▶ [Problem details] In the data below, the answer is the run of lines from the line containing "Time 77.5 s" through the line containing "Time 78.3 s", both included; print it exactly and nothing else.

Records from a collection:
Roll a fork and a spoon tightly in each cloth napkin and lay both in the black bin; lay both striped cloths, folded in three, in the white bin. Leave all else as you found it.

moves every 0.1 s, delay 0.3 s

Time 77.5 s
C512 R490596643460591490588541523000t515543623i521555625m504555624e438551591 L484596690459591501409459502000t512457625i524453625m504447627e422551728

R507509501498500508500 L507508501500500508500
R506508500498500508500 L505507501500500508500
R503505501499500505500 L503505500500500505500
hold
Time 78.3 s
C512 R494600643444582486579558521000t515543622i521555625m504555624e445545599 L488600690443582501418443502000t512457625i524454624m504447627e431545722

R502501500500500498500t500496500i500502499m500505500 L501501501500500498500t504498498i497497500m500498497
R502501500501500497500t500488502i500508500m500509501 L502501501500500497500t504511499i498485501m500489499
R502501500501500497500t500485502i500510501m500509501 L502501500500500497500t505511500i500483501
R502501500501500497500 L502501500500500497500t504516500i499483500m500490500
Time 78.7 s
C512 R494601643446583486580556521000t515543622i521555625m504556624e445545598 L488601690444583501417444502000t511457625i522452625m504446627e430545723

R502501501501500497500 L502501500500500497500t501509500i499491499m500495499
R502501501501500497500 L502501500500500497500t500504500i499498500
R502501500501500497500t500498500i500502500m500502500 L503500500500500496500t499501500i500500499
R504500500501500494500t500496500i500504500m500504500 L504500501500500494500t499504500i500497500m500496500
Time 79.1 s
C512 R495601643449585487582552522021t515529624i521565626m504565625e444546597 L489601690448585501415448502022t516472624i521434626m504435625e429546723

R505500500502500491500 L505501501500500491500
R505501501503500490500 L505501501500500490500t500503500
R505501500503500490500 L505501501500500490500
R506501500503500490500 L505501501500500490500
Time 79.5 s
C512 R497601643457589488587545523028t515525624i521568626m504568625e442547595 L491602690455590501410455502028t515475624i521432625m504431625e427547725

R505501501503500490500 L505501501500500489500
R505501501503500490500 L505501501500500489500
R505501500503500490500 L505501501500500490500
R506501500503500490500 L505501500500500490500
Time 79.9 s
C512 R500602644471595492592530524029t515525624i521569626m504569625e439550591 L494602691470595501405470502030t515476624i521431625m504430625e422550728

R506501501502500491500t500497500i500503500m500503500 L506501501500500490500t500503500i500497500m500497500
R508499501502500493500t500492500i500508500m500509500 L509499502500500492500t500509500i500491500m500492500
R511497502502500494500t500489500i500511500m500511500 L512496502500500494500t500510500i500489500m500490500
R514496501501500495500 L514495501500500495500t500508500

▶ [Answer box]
Time 77.5 s
C512 R490596643460591490588541523000t515543623i521555625m504555624e438551591 L484596690459591501409459502000t512457625i524453625m504447627e422551728

R507509501498500508500 L507508501500500508500
R506508500498500508500 L505507501500500508500
R503505501499500505500 L503505500500500505500
hold
Time 78.3 s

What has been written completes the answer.